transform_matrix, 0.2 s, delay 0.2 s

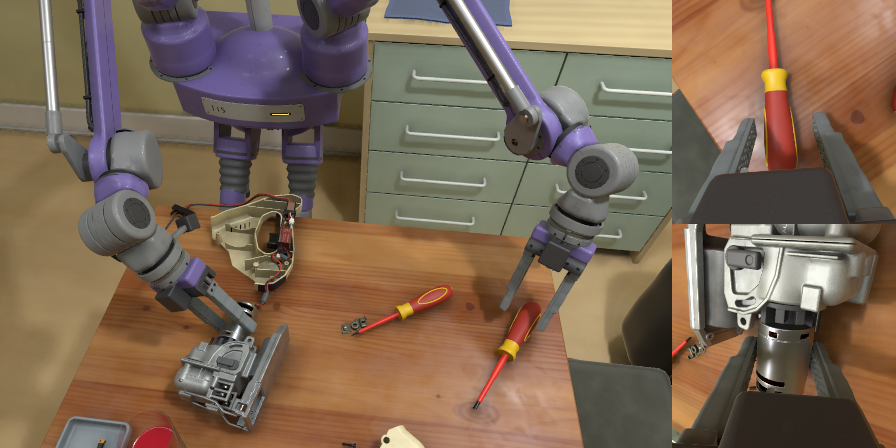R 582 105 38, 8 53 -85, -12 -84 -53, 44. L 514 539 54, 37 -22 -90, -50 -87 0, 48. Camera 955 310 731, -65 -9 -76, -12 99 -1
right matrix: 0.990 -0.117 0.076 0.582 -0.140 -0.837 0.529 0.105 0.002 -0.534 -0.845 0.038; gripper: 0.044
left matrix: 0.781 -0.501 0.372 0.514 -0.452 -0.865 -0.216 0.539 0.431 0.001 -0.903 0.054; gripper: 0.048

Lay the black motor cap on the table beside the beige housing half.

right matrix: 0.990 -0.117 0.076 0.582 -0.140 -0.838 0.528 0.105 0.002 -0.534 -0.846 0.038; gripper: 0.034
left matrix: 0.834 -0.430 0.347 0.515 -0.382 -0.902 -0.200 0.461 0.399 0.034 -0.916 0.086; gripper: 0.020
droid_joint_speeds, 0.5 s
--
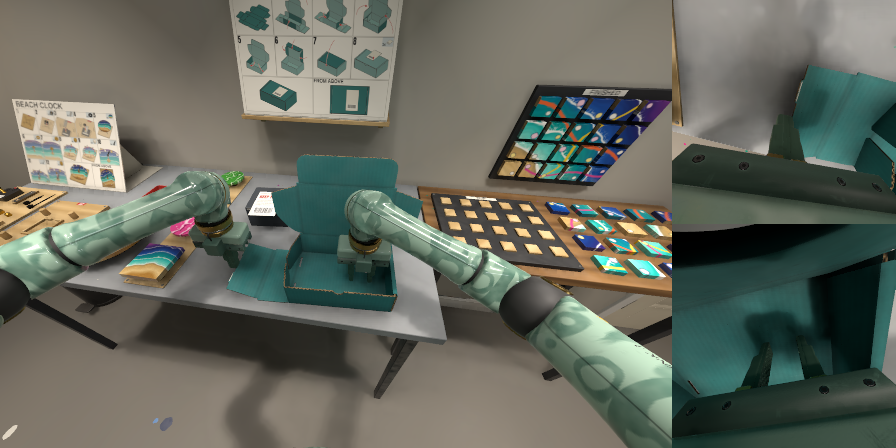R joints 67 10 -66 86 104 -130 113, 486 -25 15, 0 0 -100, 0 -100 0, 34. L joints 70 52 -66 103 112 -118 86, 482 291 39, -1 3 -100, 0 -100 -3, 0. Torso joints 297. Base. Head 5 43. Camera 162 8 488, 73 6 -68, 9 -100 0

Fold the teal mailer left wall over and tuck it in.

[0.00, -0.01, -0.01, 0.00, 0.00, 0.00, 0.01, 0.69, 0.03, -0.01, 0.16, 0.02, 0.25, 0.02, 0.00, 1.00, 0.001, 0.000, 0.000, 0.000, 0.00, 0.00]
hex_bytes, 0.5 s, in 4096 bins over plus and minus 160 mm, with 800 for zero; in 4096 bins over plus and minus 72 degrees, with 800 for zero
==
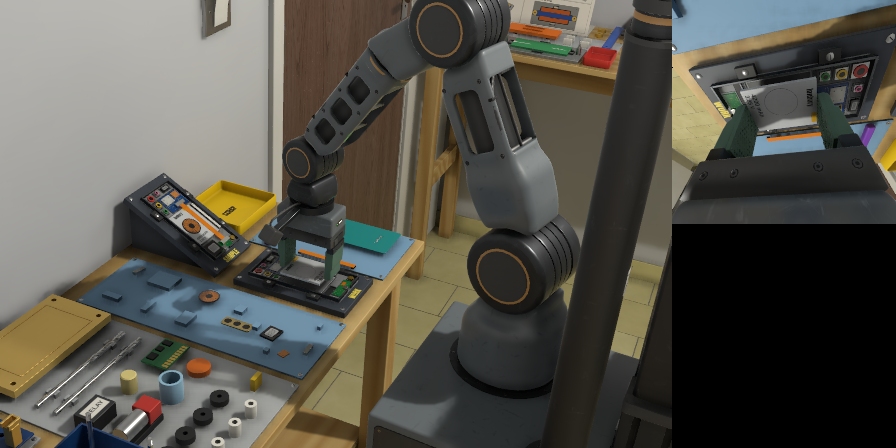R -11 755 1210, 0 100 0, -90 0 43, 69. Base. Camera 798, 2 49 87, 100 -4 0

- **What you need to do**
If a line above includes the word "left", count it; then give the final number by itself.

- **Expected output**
3